Le FC Barcelone quitte la Ligue des champions avec un goût amer — celui de l’injustice. Dans une demi-finale retour tendue face à l’Inter, Simon Marciniak a une nouvelle fois fait parler de lui… pour les mauvaises raisons. Et comme souvent, ce sont les Catalans qui en font les frais de cet arbitre étiqueté comme un  » ami du Real Madrid »

En première période, le penalty accordé à l’Inter Milan sur un tacle de Cubarsi sur Lautaro parait tres litigieux. Les nombreuses fautes des Interistes sont souvent passées sous silence.
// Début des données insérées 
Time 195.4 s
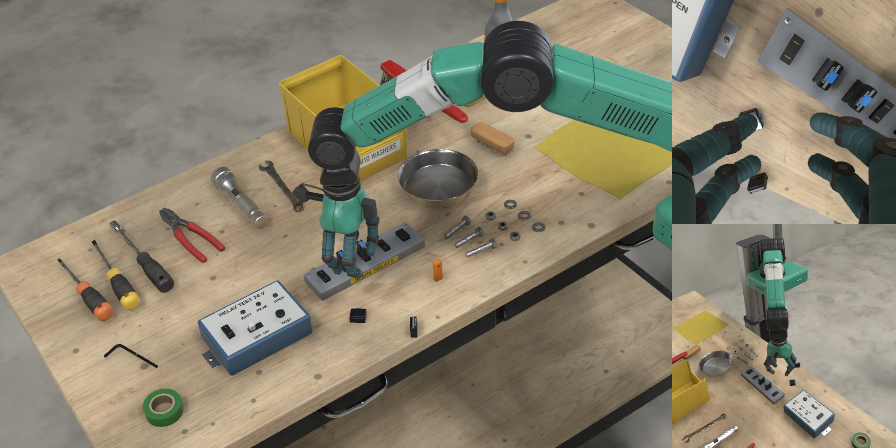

Mais le sommet du grotesque de cette demi-finale est arrivé en seconde période : un penalty refusé à Lamine Yamal sur une double faute de Mîkhtarian après un tacle dangereux dans la surface, et, dans la foulée, l’Inter marque sur une action entachée d’une faute de Dumfries sur Marti. Là encore, pas de signal, pas de VAR, pas d’appel. Marciniak laisse jouer.

Ce n’est pas une surprise : on parle ici de l’arbitre qui, la saison dernière, avait sifflé la fin du match Real-Bayern juste après un but valable de De Ligt, annulé à tort pour hors-jeu sans même consulter l’écran. Celui-là même qui, récemment, a invalidé le tir au but de Julián Álvarez pour un « double contact » quasi invisible, offrant un boulevard à l’Atlético.

Et pour compléter le tableau, à la VAR, le célèbre Pol van Boekel et son fidèle assistant Dennis Hingler. Le duo qui, lors de la phase de groupes 2022-23, avait fermé les yeux sur une main flagrante de Dumfries dans la surface à la 92e minute d’un Inter-Barça décisif. Une « erreur » déjà à sens unique. Rebelote ce soir.

Le Barça méritait mieux. Le football méritait mieux. Mais l’UEFA a préféré confier les clés d’une demi-finale à un arbitre au passif lourd, et à une VAR aux absences trop sélectives. Résultat : un match qui restera dans les mémoires pour son niveau de jeu (7-6) sur l’ensemble des deux rencontres, mais qui s’avére etre un « vol » orchestré pour l’ampleur de son injustice.